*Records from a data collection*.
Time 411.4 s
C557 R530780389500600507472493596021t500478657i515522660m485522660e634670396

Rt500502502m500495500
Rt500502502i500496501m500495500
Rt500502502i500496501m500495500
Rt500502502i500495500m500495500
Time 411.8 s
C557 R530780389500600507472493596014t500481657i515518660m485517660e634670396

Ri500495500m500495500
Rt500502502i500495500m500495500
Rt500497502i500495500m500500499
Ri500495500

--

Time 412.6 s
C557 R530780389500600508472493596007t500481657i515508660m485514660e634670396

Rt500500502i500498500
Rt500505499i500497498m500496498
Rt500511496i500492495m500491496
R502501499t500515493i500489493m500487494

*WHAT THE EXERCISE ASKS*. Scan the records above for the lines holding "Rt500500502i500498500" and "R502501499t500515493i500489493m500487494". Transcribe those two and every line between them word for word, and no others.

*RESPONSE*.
Rt500500502i500498500
Rt500505499i500497498m500496498
Rt500511496i500492495m500491496
R502501499t500515493i500489493m500487494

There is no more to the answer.